The "F" comes with some correlation to EBCDIC, zoned and packed decimal, and the early IBM instructions and storage formats that dealt with them.  The digits 0-9 are indeed represented on a card by a punch in the respective row.  They are represented in EBCDIC in zoned form as 0xF0 - 0xF9.  And a "pure" zoned decimal number does indeed have an additional '-' (12-punch) over the last digit for positive (0xC0 - 0xC9) or '-' (11-punch) over the last digit for negative (0xD0-0xD9).  

EBCDIC character hex codes are not contiguous like ASCII, and follow more closely to the Hollerith codes as above.  Thus we have the EBCDIC characters C1-C9 being "A"-"I" and D1-D9 being "J"-"S" as in Glenn's example.  

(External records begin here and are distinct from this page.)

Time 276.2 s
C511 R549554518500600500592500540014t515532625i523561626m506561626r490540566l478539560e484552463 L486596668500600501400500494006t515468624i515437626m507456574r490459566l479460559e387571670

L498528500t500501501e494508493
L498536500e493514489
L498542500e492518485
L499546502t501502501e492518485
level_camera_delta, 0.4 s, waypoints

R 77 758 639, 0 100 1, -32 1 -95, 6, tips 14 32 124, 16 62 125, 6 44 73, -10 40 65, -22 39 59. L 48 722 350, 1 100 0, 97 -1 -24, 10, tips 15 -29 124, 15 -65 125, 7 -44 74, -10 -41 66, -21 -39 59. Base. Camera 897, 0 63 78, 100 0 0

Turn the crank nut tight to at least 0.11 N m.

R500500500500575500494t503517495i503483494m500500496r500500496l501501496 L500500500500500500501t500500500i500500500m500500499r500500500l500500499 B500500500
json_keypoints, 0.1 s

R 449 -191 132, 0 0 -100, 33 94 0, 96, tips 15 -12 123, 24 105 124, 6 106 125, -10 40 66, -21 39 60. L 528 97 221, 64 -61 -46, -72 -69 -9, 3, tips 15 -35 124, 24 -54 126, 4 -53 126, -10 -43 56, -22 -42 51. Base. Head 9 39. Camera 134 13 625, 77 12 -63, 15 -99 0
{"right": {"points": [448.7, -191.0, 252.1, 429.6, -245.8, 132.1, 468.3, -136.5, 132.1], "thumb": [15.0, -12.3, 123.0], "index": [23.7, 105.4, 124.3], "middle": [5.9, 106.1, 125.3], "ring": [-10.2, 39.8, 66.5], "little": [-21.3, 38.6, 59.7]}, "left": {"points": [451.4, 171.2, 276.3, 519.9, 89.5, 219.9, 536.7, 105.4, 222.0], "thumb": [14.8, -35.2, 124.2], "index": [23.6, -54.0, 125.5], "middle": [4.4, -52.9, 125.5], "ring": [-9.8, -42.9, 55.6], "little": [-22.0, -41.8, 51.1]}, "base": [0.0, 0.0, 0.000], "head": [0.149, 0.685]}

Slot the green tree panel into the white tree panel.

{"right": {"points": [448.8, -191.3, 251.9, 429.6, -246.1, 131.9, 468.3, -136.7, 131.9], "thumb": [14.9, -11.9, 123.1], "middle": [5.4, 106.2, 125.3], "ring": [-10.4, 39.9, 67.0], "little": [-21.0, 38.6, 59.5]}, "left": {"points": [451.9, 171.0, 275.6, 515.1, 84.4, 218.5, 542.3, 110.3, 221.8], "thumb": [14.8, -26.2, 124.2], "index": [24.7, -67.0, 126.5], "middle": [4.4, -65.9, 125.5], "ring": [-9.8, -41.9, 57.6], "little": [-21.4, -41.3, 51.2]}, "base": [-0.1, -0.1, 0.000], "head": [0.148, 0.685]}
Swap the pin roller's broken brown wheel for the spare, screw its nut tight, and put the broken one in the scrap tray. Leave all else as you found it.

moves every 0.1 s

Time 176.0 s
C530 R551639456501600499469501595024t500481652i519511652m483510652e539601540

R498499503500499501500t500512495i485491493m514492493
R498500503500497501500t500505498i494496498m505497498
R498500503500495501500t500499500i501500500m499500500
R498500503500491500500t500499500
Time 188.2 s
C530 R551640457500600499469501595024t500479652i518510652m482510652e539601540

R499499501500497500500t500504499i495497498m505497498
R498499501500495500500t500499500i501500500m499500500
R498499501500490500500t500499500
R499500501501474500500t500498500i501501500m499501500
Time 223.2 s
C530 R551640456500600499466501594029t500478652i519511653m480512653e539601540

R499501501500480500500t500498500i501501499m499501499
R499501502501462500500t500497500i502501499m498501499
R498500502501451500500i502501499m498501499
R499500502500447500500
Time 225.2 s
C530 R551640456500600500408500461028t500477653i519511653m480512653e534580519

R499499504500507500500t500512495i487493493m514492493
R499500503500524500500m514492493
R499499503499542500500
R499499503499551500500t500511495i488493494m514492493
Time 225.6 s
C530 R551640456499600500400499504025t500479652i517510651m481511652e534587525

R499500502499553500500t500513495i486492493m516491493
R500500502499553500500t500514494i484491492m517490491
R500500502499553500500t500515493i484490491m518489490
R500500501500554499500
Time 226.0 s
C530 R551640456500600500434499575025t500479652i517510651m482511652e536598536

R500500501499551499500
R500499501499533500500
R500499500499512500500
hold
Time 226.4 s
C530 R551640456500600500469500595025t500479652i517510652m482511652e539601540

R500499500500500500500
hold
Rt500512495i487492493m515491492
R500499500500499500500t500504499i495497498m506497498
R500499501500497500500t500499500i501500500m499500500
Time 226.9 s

The IBM didn't operate on zoned decimal natively, you had to convert to and from packed decimal.  But this didn't quite yet dictate the sign nibble.

PACK instruction packed the low-order nibbles of the zoned bytes into consecutive nibbles of the packed field, and stuck the high-order nibble of the last byte into the last nibble of the packed field.

UNPK instruction converted packed-to-zoned in a similar manner.

Now, if you wanted binary numbers, there were CVB and CVD instructions (convert to binary/decimal) that would translate packed numbers to binary and vice versa.  When converting binary to decimal, it ALWAYS generated a 'C0-C9' for positive numbers and 'D0-D9' for negative numbers.  Thus the 'pure' C/D origin.  

And lastly, the 'F0-F9' being the EBCDIC forms of the digits, a zoned field without a sign bit over the last digit simply kept it's 'F' and was considered to be positive.  Keypunchers didn't have to explicitly overpunch positive numbers.  But [assembly] programmers who converted binary to packed and packed to zoned prior to printing had to be careful to OR the last byte with 0x"F0" if you wanted a pure numeric output (and tack on a sign marker if it was needed).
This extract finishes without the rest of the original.